4- Respeita-se as esferas de tributação dos Estados e dos Municípios.

 Enfim, de todas as propostas existentes esta é a única que efetivamente simplifica o Sistema Tributário Nacional, contribuindo para a diminuição da absurda carga burocrática que encarece o “Custo Brasil’, segundo pesquisa feita pelo Ministério da Economia em parceria com Movimento Brasil Competitivo.

5  Conclusão

Essa proposta de Imposto Único Federal preserva a autonomia financeira dos Estados e dos Municípios e, por conseguinte, suas autonomias políticas; acaba com o contencioso administrativo ou judicial na esfera da União, concorrendo para diminuir o incrível estoque da dívida ativa da União que gira em torno de R$3.5 trilhões, com perspectivas de crescimento de 15% ao ano; e por derradeiro acaba com o terror dos empresários no que diz respeito à tributação da folha de remuneração pondo um fim ao regime excepcional e temporário da CPRB.

Enfim, é a única proposta que efetivamente vem ao encontro da bandeira da simplificação do sistema tributário nacional. Dado ao precedente da CPMF, que vigeu por quase doze anos, não é preciso um prazo de transição, podendo entrar em vigor no exercício seguinte ao de sua aprovação.

SP, 15-9-2021.

Por Kiyoshi Harada


[1]Reforma tributária: onerar mais não é o caminho.  Everardo Maciel, Hamilton Dias de Souza, Humberto Ávila, Ives Gandra da Silva Martins, Kiyoshi Harada e Roque Antonio Carrazza.  Jornal O Estado de São Paulo, de 26-7-2019, p. A2.
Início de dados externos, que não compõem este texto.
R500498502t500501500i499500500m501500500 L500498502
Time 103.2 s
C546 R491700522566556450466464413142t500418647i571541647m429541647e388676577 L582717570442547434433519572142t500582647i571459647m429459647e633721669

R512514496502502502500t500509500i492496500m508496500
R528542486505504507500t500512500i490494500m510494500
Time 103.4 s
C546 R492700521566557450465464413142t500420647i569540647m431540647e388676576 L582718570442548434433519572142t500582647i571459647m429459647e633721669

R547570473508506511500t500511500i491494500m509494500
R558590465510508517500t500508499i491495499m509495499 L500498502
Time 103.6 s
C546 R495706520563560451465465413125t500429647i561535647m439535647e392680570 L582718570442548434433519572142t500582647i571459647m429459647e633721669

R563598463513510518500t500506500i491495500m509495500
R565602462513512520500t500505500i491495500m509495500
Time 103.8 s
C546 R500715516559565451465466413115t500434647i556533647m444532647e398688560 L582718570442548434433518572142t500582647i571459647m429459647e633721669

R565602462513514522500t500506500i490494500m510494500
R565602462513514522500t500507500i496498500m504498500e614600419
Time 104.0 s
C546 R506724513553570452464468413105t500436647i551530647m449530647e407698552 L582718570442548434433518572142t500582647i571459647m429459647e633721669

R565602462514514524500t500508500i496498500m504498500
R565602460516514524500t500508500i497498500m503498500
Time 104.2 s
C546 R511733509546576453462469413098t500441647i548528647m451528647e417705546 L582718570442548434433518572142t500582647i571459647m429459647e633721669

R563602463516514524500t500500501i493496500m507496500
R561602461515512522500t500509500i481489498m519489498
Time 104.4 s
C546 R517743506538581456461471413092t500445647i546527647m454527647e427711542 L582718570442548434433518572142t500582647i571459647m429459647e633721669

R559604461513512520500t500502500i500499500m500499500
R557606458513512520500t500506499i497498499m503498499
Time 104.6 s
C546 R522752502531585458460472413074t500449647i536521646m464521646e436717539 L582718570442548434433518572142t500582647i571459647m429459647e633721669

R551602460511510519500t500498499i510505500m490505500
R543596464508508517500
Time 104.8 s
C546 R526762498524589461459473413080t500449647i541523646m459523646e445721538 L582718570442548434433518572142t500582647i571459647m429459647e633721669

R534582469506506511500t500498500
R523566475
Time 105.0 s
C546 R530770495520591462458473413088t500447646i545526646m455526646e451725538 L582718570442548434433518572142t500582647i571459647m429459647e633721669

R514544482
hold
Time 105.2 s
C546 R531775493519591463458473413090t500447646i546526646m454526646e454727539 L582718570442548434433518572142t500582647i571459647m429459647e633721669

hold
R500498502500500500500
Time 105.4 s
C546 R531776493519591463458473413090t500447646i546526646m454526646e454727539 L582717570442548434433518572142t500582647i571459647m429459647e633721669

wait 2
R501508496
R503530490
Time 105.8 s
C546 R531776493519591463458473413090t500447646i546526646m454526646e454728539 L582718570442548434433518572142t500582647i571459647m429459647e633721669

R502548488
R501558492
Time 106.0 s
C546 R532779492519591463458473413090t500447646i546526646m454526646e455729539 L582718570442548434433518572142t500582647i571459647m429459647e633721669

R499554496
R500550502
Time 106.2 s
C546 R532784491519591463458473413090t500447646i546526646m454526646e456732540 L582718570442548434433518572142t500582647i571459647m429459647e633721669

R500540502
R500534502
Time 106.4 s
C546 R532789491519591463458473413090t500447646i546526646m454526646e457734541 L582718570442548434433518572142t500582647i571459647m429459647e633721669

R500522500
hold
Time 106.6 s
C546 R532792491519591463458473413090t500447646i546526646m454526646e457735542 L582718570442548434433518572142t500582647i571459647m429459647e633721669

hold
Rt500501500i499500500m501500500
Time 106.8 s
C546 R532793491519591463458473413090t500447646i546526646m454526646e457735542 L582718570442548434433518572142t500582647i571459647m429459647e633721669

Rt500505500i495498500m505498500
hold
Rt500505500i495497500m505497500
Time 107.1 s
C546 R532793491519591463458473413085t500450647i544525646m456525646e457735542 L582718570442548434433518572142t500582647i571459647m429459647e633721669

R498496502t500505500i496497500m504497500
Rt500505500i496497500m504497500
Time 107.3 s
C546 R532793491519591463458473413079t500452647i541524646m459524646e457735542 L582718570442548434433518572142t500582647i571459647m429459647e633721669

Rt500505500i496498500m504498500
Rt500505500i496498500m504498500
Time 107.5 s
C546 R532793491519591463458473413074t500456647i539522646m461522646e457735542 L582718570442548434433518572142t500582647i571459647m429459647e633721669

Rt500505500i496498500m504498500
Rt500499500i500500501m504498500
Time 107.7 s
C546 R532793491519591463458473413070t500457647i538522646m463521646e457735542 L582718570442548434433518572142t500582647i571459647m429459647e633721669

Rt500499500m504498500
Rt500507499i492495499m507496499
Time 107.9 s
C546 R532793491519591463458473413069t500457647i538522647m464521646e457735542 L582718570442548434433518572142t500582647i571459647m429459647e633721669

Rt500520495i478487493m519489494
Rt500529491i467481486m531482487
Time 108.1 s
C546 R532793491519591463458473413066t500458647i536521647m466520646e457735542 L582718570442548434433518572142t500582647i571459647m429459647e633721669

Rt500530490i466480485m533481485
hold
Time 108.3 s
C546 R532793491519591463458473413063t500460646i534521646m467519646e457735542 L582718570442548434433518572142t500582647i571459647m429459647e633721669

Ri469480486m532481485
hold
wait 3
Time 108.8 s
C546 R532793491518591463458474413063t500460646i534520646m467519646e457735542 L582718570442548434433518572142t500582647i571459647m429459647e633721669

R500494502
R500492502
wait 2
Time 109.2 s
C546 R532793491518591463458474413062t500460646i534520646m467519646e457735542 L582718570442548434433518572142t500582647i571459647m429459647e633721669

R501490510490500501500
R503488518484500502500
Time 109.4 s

[2]Cf. nosso Direito financeiro e tributário, 30. ed. São Paulo: Atlas, 2021,  p. 6.

[3] Esse item foi desenvolvido em conjunto com o economista Marcos Cintra, ex Secretário da Receita Federal.

[4] O IOF de há muito perdeu o seu caráter de imposto regulatório. Se mantido, deve-se exigir motivação expressa para a majoração de sua alíquota, como preconizado no item 2.